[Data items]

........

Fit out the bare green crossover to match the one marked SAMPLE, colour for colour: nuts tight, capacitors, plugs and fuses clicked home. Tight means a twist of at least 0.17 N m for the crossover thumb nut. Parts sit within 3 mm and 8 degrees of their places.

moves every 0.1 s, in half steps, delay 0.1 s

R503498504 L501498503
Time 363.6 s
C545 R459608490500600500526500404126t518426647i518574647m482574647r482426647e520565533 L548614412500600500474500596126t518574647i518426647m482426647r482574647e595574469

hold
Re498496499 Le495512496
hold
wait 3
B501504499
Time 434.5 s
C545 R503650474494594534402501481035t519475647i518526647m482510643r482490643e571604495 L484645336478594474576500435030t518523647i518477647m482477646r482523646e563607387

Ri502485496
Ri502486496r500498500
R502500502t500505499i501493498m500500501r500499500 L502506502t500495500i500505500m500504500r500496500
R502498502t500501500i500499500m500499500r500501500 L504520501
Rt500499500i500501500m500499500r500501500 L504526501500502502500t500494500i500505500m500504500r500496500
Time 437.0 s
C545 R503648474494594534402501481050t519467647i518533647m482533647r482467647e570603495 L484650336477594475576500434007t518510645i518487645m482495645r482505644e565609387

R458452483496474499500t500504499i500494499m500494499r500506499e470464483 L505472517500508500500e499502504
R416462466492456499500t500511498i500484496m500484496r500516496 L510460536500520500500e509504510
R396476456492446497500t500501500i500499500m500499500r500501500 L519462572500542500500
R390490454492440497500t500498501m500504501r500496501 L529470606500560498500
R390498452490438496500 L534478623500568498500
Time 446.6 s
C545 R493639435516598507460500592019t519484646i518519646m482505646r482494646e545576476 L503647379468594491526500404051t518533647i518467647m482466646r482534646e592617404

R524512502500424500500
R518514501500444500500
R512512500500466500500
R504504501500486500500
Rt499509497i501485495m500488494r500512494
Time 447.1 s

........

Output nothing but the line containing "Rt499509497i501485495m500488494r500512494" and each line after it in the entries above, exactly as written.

Rt499509497i501485495m500488494r500512494
Time 447.1 s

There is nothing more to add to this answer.